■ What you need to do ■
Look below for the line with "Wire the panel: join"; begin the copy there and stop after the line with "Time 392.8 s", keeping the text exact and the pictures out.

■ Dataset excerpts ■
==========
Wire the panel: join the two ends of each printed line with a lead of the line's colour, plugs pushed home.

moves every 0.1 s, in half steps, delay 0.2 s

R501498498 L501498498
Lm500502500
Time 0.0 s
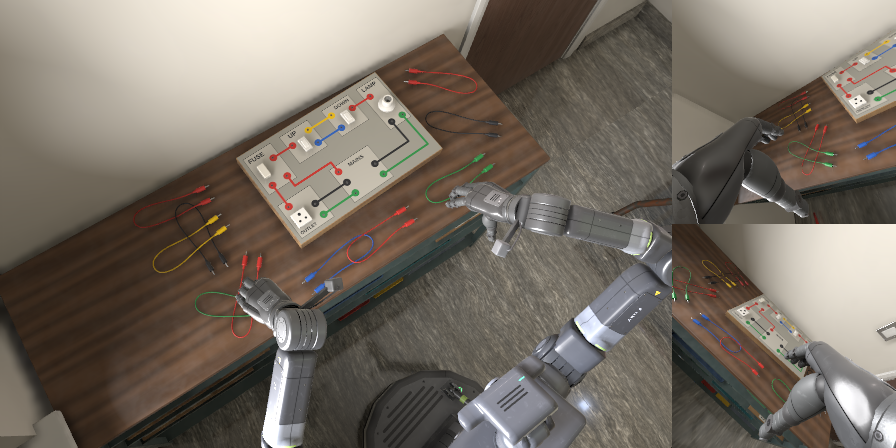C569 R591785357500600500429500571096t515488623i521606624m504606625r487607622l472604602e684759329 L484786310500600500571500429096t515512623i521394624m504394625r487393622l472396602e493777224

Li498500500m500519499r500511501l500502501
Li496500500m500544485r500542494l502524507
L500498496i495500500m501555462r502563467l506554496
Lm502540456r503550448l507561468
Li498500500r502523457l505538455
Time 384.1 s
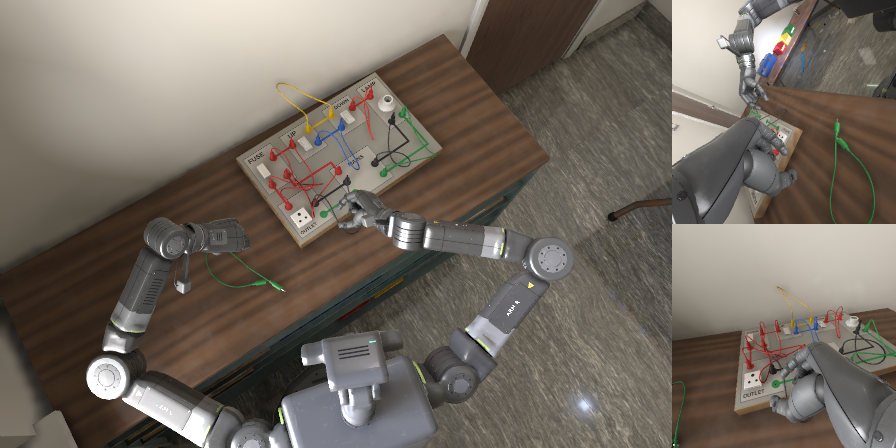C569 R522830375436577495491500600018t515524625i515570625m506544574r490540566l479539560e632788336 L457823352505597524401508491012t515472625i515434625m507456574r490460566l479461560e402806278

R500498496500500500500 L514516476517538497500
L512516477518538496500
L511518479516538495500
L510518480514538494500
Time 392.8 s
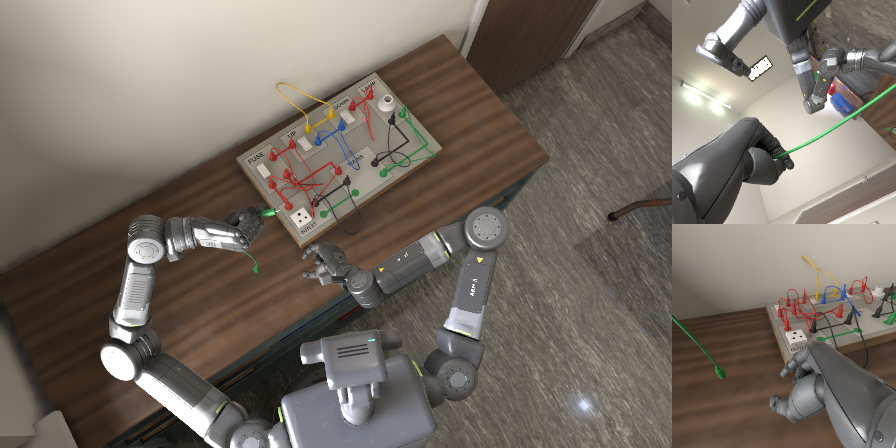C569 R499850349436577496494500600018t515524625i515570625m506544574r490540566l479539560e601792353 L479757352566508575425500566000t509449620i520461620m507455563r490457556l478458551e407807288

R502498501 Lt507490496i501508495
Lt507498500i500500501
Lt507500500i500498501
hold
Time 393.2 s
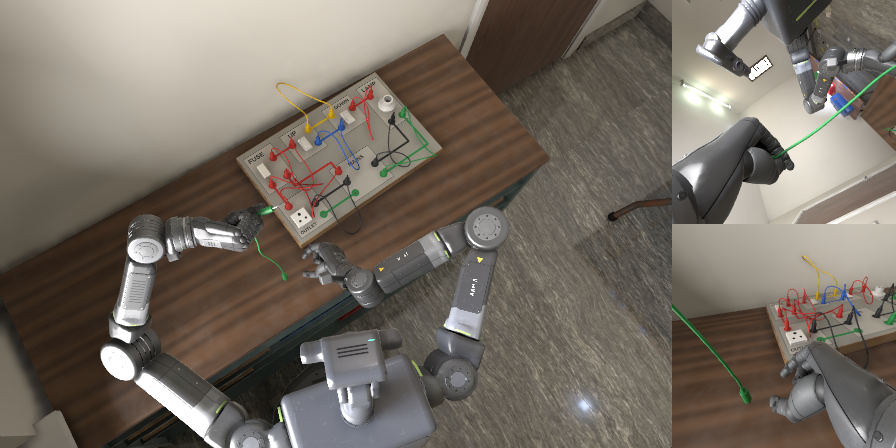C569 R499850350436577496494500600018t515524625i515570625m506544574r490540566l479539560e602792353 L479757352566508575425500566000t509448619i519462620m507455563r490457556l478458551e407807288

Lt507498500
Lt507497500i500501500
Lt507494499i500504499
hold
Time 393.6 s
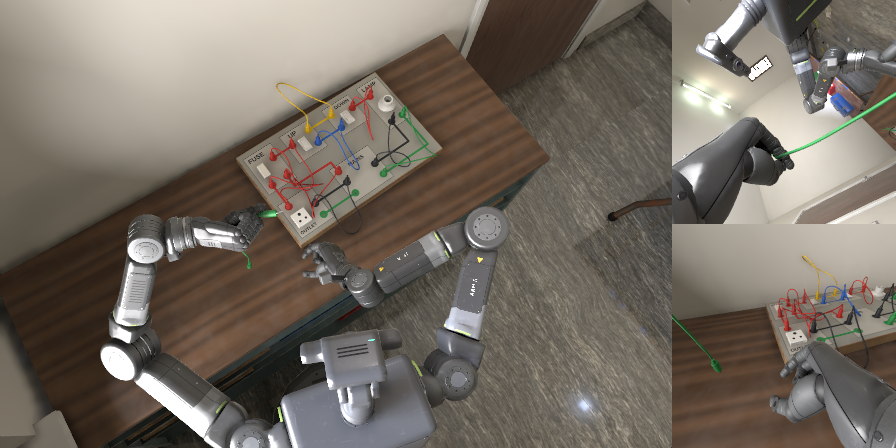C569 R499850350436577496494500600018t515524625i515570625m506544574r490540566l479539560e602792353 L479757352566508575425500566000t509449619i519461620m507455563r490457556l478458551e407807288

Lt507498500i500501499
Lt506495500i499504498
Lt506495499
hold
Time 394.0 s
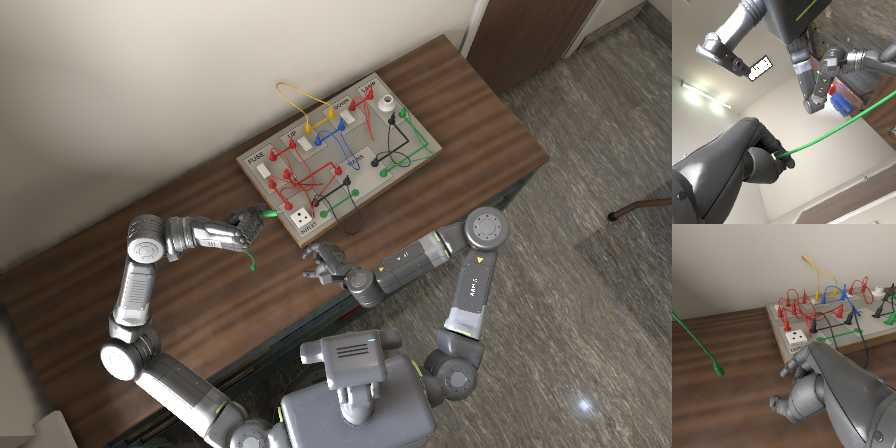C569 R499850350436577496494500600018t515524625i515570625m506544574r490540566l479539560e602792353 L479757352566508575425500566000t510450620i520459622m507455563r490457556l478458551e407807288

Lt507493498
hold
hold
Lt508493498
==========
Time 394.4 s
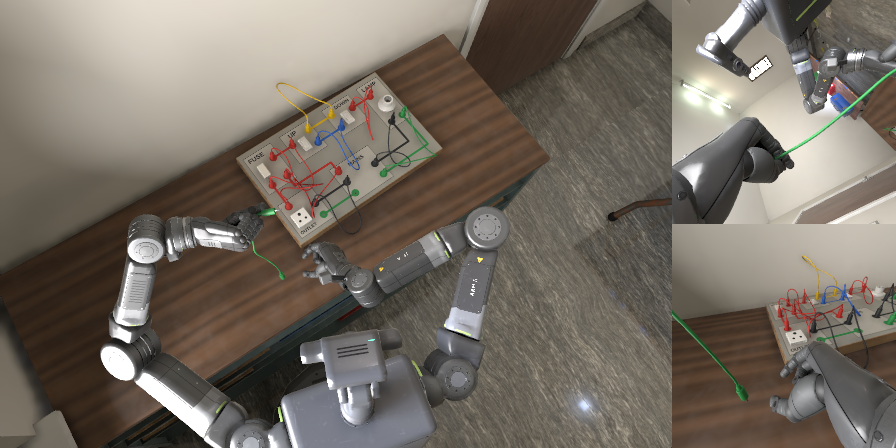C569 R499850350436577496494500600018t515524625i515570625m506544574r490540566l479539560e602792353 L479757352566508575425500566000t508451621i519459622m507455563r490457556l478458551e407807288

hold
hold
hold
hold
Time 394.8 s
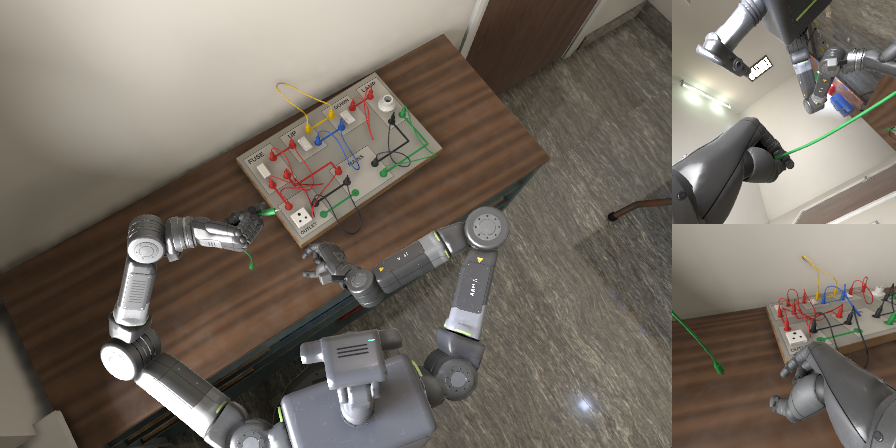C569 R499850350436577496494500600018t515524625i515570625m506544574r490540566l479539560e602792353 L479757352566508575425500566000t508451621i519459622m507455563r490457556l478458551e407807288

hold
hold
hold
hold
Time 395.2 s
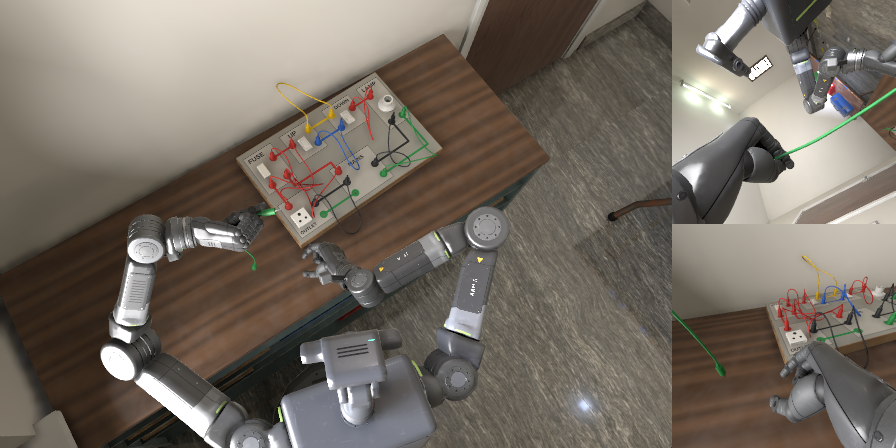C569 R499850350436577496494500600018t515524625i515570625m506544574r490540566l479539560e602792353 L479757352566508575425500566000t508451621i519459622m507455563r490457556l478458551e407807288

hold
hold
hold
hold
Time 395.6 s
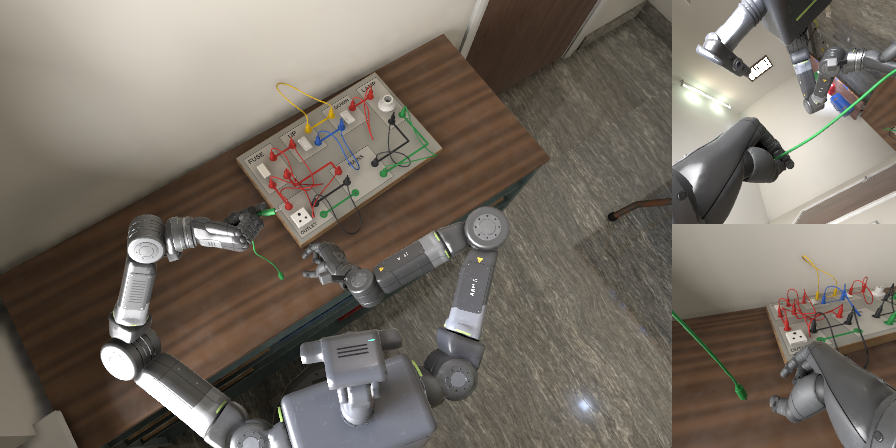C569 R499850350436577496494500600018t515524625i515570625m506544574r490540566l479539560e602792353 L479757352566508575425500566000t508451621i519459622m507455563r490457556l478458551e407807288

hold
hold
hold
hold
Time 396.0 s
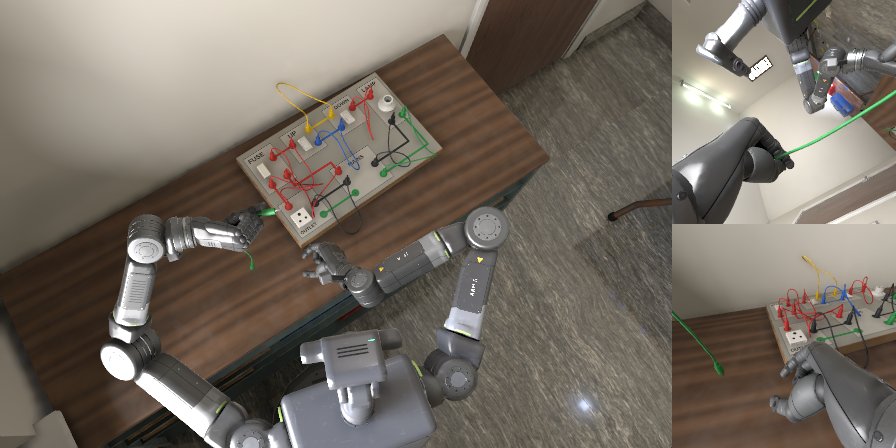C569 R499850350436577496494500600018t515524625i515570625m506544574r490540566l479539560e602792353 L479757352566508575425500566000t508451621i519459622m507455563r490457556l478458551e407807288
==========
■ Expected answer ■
Wire the panel: join the two ends of each printed line with a lead of the line's colour, plugs pushed home.

moves every 0.1 s, in half steps, delay 0.2 s

R501498498 L501498498
Lm500502500
Time 0.0 s
C569 R591785357500600500429500571096t515488623i521606624m504606625r487607622l472604602e684759329 L484786310500600500571500429096t515512623i521394624m504394625r487393622l472396602e493777224

Li498500500m500519499r500511501l500502501
Li496500500m500544485r500542494l502524507
L500498496i495500500m501555462r502563467l506554496
Lm502540456r503550448l507561468
Li498500500r502523457l505538455
Time 384.1 s
C569 R522830375436577495491500600018t515524625i515570625m506544574r490540566l479539560e632788336 L457823352505597524401508491012t515472625i515434625m507456574r490460566l479461560e402806278

R500498496500500500500 L514516476517538497500
L512516477518538496500
L511518479516538495500
L510518480514538494500
Time 392.8 s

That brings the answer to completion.